Our two complementary and comprehensive meta-analyses, which aggregate data from a very substantial portion of the cognitive training literature to date (1524 studies), demonstrate no evidence that control group type meaningfully influences effect sizes from objective cognitive measures, and in fact Bayesian statistics demonstrate strong evidence for the null hypothesis at the meta-analytic level. Whether this indicates that the current active control conditions being used cannot capture these effects or that placebo and other non-specific intervention effects are minimal in this literature remains an open question. In either case, our empirical findings challenge the assumption in the field that only studies with active controls should be interpreted (Melby-Lervåg et al. 2016; Shipstead et al. 2012; Simons et al. 2016). Although this view is well-intentioned and ostensibly reasonable, our data demonstrate that it might be premature to only consider studies with active controls as valid, at least until such time as the research community is able to develop a better understanding of the specific and non-specific mechanisms of cognitive training in order to strategically design active controls that can control for the non-specific effects.

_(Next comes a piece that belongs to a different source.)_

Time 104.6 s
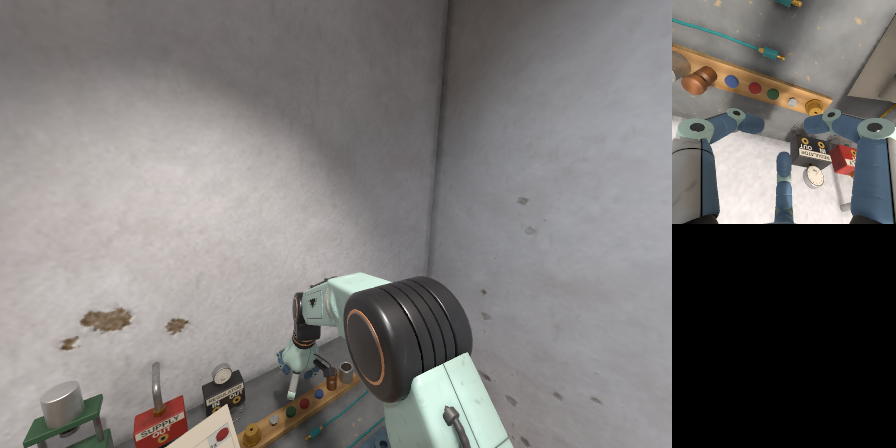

Finally, we contend that our results are straightforward, transparent, and replicable. Meta-analyses are often fraught with many complex, subjective decisions to be made, leading different researchers to arrive at different conclusions even when evaluating the same pool of studies (e.g., Au et al. 2015, 2016; Melby-Lervåg and Hulme 2016). Sympathetic to this issue, we endeavored to reduce the number of subjective decisions we made in order to get a relatively unbiased estimate of the active/passive control difference in cognitive training studies. To this end, we restricted our analyses to variables that were well defined and allowed reasonably straightforward coding. In instances of ambiguity, such as the issue of some researchers using active controls that closely resembled or were identical to experimental training tasks used by other researchers, we always relied on the authors’ interpretations. Furthermore, we also point out that our double-controlled meta-analysis is in the rather unique position of being theoretically free of systematic publication bias since none of the included primary studies were published based on the merits of their control groups, and indeed, we found no evidence that publication bias differentially affects comparisons with active controls as comparisons with passive controls.